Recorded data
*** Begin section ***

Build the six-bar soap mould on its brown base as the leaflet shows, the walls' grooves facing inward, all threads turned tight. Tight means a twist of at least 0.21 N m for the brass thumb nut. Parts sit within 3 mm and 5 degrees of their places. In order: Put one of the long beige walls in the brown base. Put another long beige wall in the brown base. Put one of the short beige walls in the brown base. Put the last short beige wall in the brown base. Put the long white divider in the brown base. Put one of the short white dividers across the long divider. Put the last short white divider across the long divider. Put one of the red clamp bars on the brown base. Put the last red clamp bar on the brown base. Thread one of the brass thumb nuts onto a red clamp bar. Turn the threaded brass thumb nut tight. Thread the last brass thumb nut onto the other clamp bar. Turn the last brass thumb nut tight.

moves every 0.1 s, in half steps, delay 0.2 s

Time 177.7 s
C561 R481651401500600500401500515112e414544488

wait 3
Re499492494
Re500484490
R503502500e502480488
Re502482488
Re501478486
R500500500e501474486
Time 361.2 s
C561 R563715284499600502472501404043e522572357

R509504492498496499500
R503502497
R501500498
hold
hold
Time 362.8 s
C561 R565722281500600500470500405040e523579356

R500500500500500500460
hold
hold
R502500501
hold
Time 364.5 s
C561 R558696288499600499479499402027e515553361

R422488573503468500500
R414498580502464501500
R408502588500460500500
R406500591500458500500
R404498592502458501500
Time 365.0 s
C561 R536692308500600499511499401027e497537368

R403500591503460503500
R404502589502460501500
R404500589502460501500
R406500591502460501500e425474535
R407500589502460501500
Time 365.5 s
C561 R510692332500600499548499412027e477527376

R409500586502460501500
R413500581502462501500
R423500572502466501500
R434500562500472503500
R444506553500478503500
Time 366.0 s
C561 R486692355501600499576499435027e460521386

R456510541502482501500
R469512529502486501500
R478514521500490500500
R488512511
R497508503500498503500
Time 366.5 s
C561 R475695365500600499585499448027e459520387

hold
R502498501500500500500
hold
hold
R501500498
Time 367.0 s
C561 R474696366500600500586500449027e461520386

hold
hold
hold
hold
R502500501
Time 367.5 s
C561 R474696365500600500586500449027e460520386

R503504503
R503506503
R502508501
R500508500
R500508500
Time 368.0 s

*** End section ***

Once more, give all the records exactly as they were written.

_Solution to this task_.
Build the six-bar soap mould on its brown base as the leaflet shows, the walls' grooves facing inward, all threads turned tight. Tight means a twist of at least 0.21 N m for the brass thumb nut. Parts sit within 3 mm and 5 degrees of their places. In order: Put one of the long beige walls in the brown base. Put another long beige wall in the brown base. Put one of the short beige walls in the brown base. Put the last short beige wall in the brown base. Put the long white divider in the brown base. Put one of the short white dividers across the long divider. Put the last short white divider across the long divider. Put one of the red clamp bars on the brown base. Put the last red clamp bar on the brown base. Thread one of the brass thumb nuts onto a red clamp bar. Turn the threaded brass thumb nut tight. Thread the last brass thumb nut onto the other clamp bar. Turn the last brass thumb nut tight.

moves every 0.1 s, in half steps, delay 0.2 s

Time 177.7 s
C561 R481651401500600500401500515112e414544488

wait 3
Re499492494
Re500484490
R503502500e502480488
Re502482488
Re501478486
R500500500e501474486
Time 361.2 s
C561 R563715284499600502472501404043e522572357

R509504492498496499500
R503502497
R501500498
hold
hold
Time 362.8 s
C561 R565722281500600500470500405040e523579356

R500500500500500500460
hold
hold
R502500501
hold
Time 364.5 s
C561 R558696288499600499479499402027e515553361

R422488573503468500500
R414498580502464501500
R408502588500460500500
R406500591500458500500
R404498592502458501500
Time 365.0 s
C561 R536692308500600499511499401027e497537368

R403500591503460503500
R404502589502460501500
R404500589502460501500
R406500591502460501500e425474535
R407500589502460501500
Time 365.5 s
C561 R510692332500600499548499412027e477527376

R409500586502460501500
R413500581502462501500
R423500572502466501500
R434500562500472503500
R444506553500478503500
Time 366.0 s
C561 R486692355501600499576499435027e460521386

R456510541502482501500
R469512529502486501500
R478514521500490500500
R488512511
R497508503500498503500
Time 366.5 s
C561 R475695365500600499585499448027e459520387

hold
R502498501500500500500
hold
hold
R501500498
Time 367.0 s
C561 R474696366500600500586500449027e461520386

hold
hold
hold
hold
R502500501
Time 367.5 s
C561 R474696365500600500586500449027e460520386

R503504503
R503506503
R502508501
R500508500
R500508500
Time 368.0 s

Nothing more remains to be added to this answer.